Chagas disease, caused by the protozoan Trypanosoma cruzi is a neglected tropical disease
with high prevalence (5.7 million in Latin America, WHO 2015), significant burden, and significant
morbimortality mostly due to severe heart disorders during the chronic phase of infection.
Chagas disease is endemic in Latin America, and medical care for the disease is the major expense
for Brazil’s Universal Healthcare System (Sistema Único de Saúde (SUS). The efficacy of the available
drugs benznidazole and nifurtimox are low for the chronic phase of Chagas disease, the phase
in which most patients are diagnosed, and there are frequent side effects, and drug resistance occurs.

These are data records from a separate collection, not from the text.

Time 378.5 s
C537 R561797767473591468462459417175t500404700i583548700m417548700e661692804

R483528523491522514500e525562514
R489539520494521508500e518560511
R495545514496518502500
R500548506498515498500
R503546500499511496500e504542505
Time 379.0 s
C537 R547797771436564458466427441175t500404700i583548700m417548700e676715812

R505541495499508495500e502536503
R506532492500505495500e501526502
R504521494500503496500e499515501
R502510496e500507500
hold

The rapid deployment of new drug regimens that are effective for the chronic phase treatment
is low-cost and less toxic than the currently available therapy, which is a global priority. Repurposing
drugs already in clinical use with other combinations would be the fastest and safest strategy
for treating Chagas disease patients. We hypothesize that the combined treatment using repurposing
drugs with benznidazole will be more efficacious than benznidazole alone. This needs to be tested
further both in vitro and in animal models to understand the efficacy of the treatment before performing
human clinical trials. We further hypothesize that producing nanoparticle formulation of
the drugs can reduce their toxicity and improve therapeutic use.